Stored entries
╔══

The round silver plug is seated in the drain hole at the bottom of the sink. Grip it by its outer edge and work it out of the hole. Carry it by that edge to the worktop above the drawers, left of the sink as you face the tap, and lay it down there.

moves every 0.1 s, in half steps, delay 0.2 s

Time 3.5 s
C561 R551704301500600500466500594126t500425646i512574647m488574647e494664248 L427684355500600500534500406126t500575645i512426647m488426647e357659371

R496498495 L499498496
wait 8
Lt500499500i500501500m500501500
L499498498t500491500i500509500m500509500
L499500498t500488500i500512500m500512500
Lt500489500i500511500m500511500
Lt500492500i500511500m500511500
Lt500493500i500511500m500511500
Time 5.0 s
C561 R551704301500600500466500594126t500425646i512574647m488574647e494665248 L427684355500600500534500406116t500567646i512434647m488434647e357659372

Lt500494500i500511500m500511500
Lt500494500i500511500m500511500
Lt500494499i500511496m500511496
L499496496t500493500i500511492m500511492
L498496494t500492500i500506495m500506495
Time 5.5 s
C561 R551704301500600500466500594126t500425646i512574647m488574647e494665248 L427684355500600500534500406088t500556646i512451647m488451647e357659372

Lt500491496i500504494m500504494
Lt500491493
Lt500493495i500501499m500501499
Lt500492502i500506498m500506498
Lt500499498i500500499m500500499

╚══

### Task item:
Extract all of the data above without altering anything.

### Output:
The round silver plug is seated in the drain hole at the bottom of the sink. Grip it by its outer edge and work it out of the hole. Carry it by that edge to the worktop above the drawers, left of the sink as you face the tap, and lay it down there.

moves every 0.1 s, in half steps, delay 0.2 s

Time 3.5 s
C561 R551704301500600500466500594126t500425646i512574647m488574647e494664248 L427684355500600500534500406126t500575645i512426647m488426647e357659371

R496498495 L499498496
wait 8
Lt500499500i500501500m500501500
L499498498t500491500i500509500m500509500
L499500498t500488500i500512500m500512500
Lt500489500i500511500m500511500
Lt500492500i500511500m500511500
Lt500493500i500511500m500511500
Time 5.0 s
C561 R551704301500600500466500594126t500425646i512574647m488574647e494665248 L427684355500600500534500406116t500567646i512434647m488434647e357659372

Lt500494500i500511500m500511500
Lt500494500i500511500m500511500
Lt500494499i500511496m500511496
L499496496t500493500i500511492m500511492
L498496494t500492500i500506495m500506495
Time 5.5 s
C561 R551704301500600500466500594126t500425646i512574647m488574647e494665248 L427684355500600500534500406088t500556646i512451647m488451647e357659372

Lt500491496i500504494m500504494
Lt500491493
Lt500493495i500501499m500501499
Lt500492502i500506498m500506498
Lt500499498i500500499m500500499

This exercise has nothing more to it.